Feasibility of Incremental 2-Times Weekly Hemodialysis in Incident Patients With Residual Kidney Function

Autor: Andrew I. Chin, Suresh Appasamy, Robert J. Carey, Niti Madan
Jazyk: angličtina
Rok vydání: 2017
Předmět:
Zdroj: Kidney International Reports, Vol 2, Iss 5, Pp 933-942 (2017)
Druh dokumentu: article
ISSN: 2468-0249
DOI: 10.1016/j.ekir.2017.06.005
Popis: We hypothesized that at least half of incident hemodialysis (HD) patients on 3-times weekly dialysis could safely start on an incremental, 2-times weekly HD schedule if residual kidney function (RKF) had been considered. Methods: RKF is assessed in all our HD patients. This single-center, retrospective cohort study of incident adult HD patients, who survived ≥6 months on a 3-times weekly HD regimen and had a timed urine collection within 3 months of starting HD, assessed each patient’s theoretical ability to achieve adequate urea clearance, ultrafiltration rate, and hemodynamic stability if on 2-times weekly HD. Results: Of the 410 patients in the cohort, we found that 112 (27%) could have optimally and 107 (26%) could have been appropriately considered for 2-times weekly incremental HD. In general, diuretics were underutilized in >50% of subjects who had adequate RKF urea clearance.

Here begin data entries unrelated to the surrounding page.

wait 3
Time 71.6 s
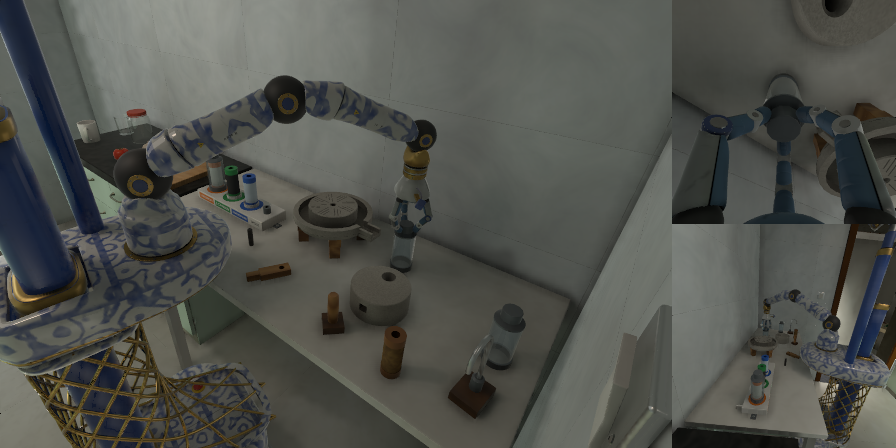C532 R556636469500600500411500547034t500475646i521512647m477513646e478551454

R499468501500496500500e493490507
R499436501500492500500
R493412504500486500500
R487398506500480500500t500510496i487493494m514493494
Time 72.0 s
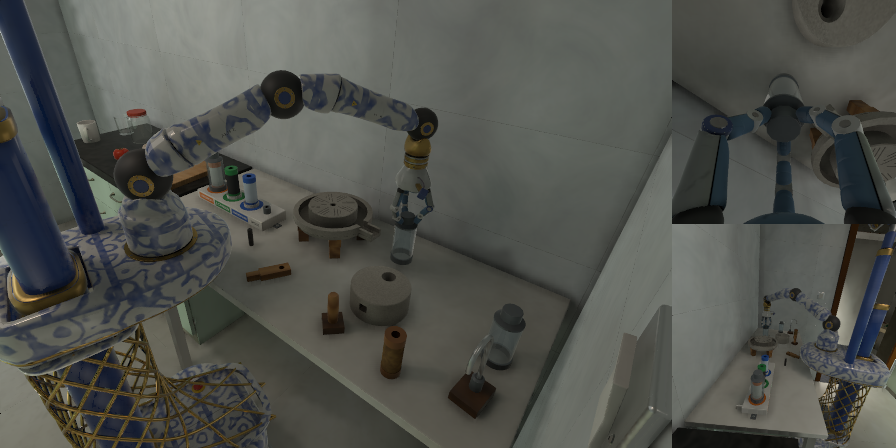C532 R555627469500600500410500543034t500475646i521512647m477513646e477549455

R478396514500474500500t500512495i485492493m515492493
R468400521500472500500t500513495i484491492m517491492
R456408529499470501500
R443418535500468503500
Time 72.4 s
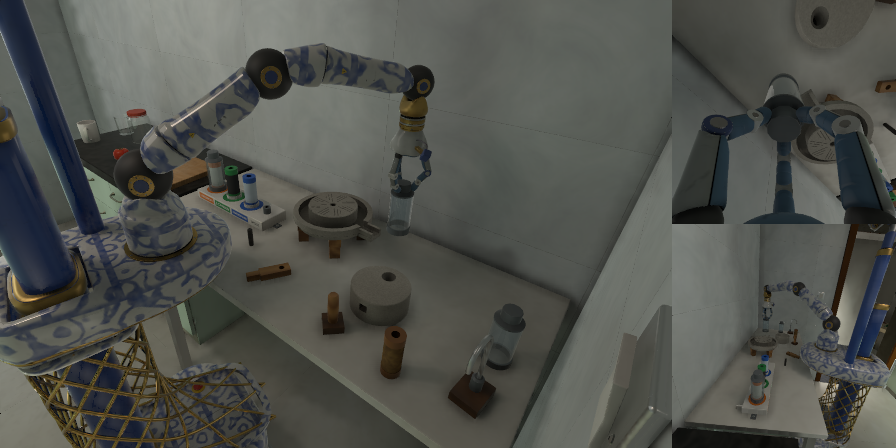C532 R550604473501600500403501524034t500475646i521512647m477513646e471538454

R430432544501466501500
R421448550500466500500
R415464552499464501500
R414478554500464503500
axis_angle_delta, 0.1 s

The optimal 2-times weekly patients had better potassium and phosphorus control. The correlation coefficient of calculated residual kidney urea clearance with 24-hour urine volume and with kinetic model residual kidney clearance was 0.68 and 0.99, respectively. Discussion: More than 50% of incident HD patients with RKF have adequate kidney urea clearance to be considered for 2-times weekly HD. When additionally ultrafiltration volume and blood pressure stability are taken into account, more than one-fourth of the total cohort could optimally start HD in an incremental fashion.